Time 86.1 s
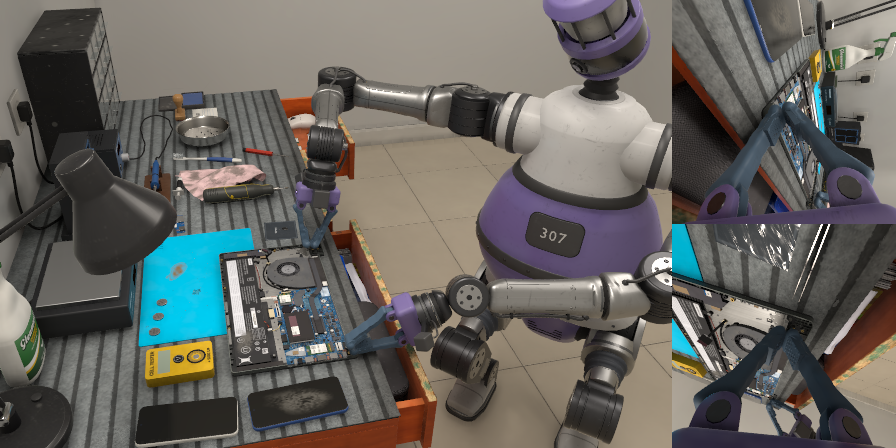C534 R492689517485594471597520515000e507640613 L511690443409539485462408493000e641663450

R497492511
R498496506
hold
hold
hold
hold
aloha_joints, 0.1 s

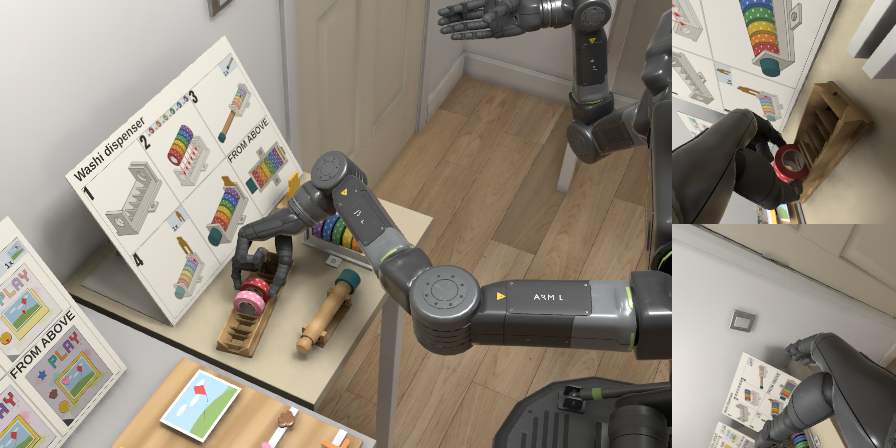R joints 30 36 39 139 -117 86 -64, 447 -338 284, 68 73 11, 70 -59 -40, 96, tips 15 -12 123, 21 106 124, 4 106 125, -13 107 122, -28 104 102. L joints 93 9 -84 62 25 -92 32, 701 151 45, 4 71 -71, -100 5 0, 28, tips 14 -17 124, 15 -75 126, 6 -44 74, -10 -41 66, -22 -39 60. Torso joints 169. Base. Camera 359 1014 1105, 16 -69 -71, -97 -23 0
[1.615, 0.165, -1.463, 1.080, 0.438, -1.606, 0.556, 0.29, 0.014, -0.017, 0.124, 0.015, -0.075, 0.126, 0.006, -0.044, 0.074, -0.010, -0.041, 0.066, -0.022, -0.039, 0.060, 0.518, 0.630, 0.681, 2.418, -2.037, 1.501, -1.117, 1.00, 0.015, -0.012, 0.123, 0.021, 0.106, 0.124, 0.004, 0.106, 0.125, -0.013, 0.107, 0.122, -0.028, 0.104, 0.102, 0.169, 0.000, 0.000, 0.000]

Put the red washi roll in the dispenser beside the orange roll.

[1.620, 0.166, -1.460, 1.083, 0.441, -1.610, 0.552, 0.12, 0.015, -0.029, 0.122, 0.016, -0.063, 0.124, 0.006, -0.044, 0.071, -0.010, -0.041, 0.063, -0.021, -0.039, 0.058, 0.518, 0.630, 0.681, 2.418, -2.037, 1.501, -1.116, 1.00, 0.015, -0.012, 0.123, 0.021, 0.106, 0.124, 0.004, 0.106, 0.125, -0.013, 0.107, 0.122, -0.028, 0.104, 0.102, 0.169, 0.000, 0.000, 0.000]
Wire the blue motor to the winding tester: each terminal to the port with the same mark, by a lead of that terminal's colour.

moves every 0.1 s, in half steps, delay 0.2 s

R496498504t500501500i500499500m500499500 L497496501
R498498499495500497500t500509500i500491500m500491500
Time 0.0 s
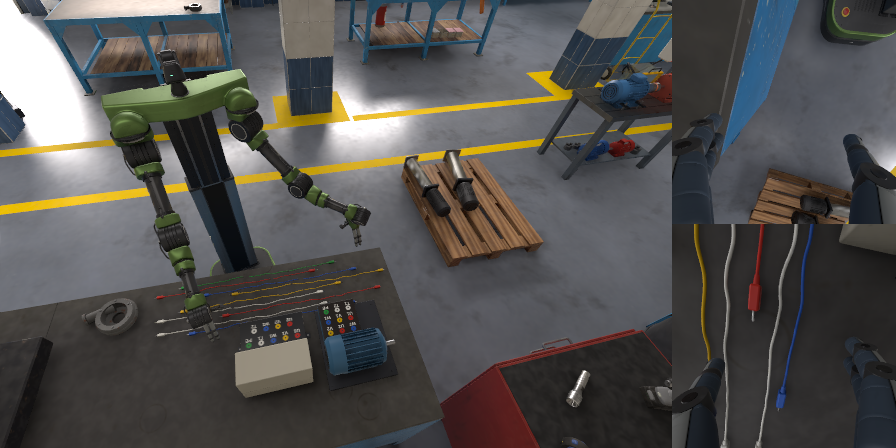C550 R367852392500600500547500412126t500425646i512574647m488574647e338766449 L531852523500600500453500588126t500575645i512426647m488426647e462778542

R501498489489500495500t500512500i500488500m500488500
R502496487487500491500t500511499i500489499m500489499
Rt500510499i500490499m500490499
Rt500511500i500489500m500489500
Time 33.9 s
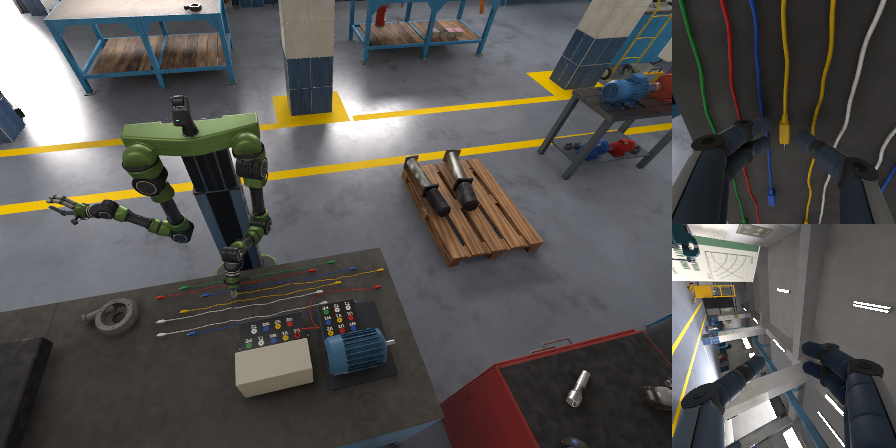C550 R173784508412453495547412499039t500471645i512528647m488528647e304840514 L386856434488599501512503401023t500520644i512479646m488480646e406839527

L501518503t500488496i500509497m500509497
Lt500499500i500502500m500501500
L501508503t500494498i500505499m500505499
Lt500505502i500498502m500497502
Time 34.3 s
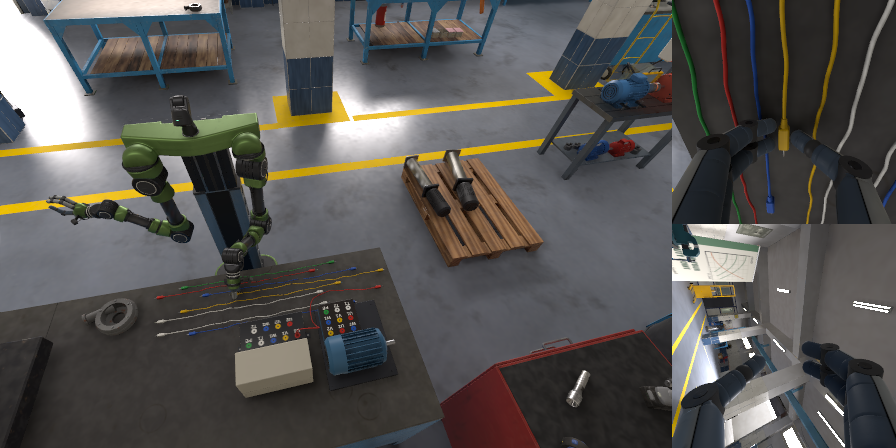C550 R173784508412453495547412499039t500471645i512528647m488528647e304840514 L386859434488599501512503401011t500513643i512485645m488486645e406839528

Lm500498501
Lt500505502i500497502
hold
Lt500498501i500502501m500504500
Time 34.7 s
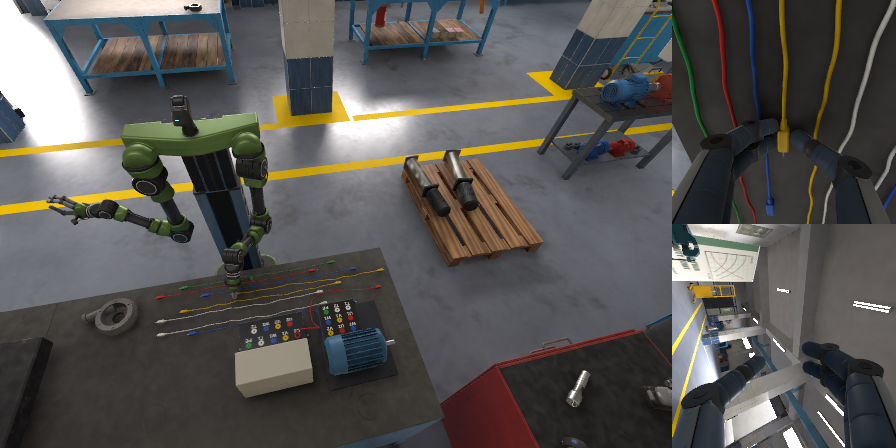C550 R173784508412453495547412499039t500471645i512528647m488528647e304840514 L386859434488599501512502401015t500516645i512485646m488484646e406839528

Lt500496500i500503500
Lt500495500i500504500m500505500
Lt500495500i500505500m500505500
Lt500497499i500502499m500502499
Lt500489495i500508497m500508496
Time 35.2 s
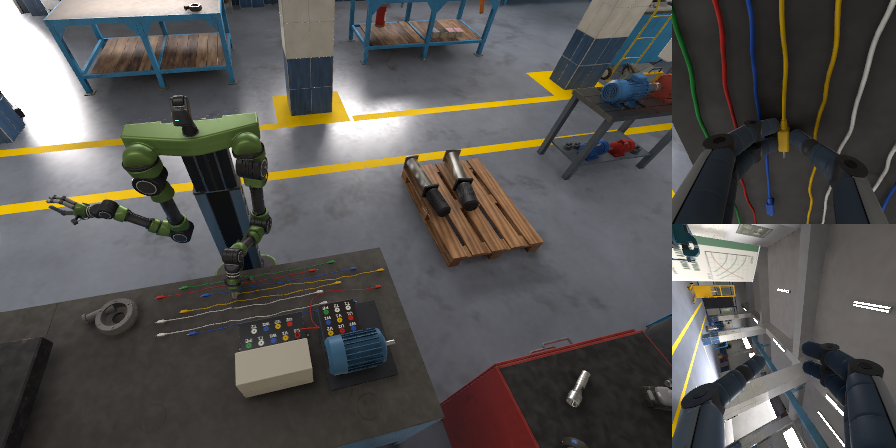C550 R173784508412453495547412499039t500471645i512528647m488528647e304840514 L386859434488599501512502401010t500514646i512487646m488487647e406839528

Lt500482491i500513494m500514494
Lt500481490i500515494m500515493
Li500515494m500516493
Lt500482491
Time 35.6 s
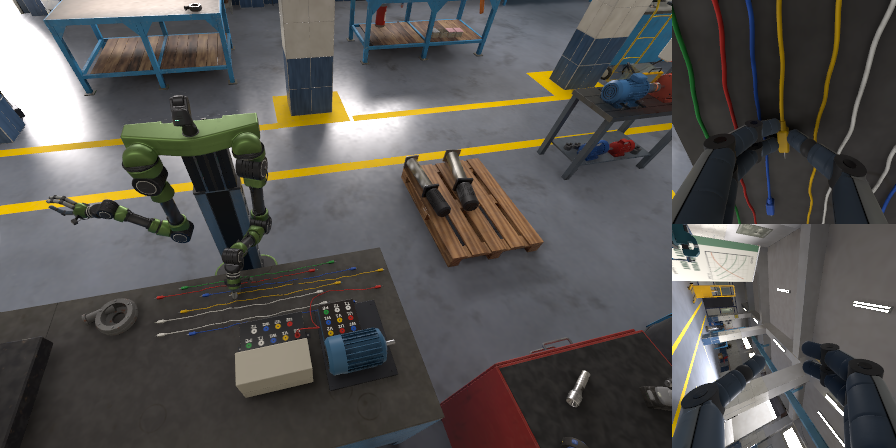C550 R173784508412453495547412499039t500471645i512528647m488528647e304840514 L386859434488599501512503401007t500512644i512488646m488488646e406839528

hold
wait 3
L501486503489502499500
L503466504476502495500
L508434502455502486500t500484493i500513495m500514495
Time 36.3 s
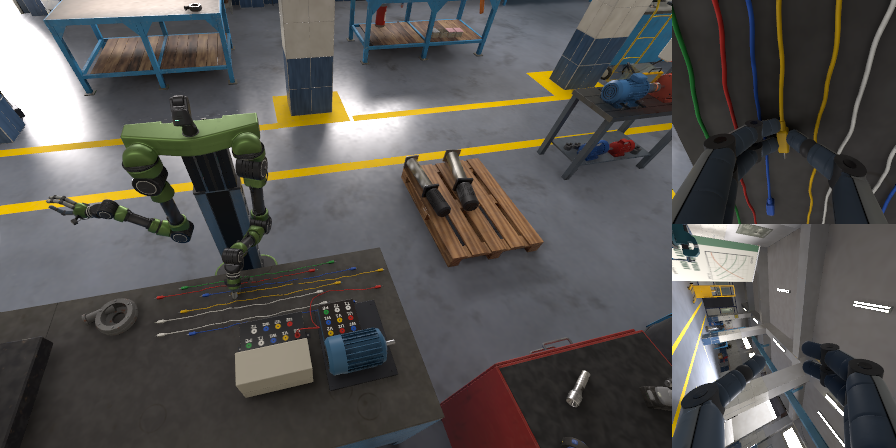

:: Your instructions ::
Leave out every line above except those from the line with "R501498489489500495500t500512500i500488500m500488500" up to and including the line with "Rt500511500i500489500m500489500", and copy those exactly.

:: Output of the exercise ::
R501498489489500495500t500512500i500488500m500488500
R502496487487500491500t500511499i500489499m500489499
Rt500510499i500490499m500490499
Rt500511500i500489500m500489500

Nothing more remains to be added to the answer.